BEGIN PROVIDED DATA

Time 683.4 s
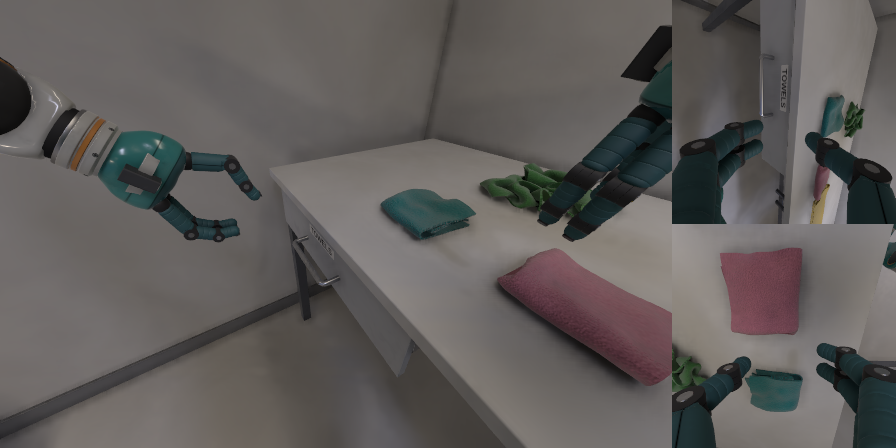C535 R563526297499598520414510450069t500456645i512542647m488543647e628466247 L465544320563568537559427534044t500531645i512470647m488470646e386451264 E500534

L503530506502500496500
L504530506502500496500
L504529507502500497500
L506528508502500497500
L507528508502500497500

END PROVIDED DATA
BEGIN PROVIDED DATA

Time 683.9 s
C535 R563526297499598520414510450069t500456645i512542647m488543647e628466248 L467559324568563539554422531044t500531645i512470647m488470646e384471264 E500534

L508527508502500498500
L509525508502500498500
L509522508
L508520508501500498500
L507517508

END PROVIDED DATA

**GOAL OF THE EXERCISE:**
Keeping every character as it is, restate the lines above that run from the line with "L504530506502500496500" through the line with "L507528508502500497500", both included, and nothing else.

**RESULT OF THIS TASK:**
L504530506502500496500
L504529507502500497500
L506528508502500497500
L507528508502500497500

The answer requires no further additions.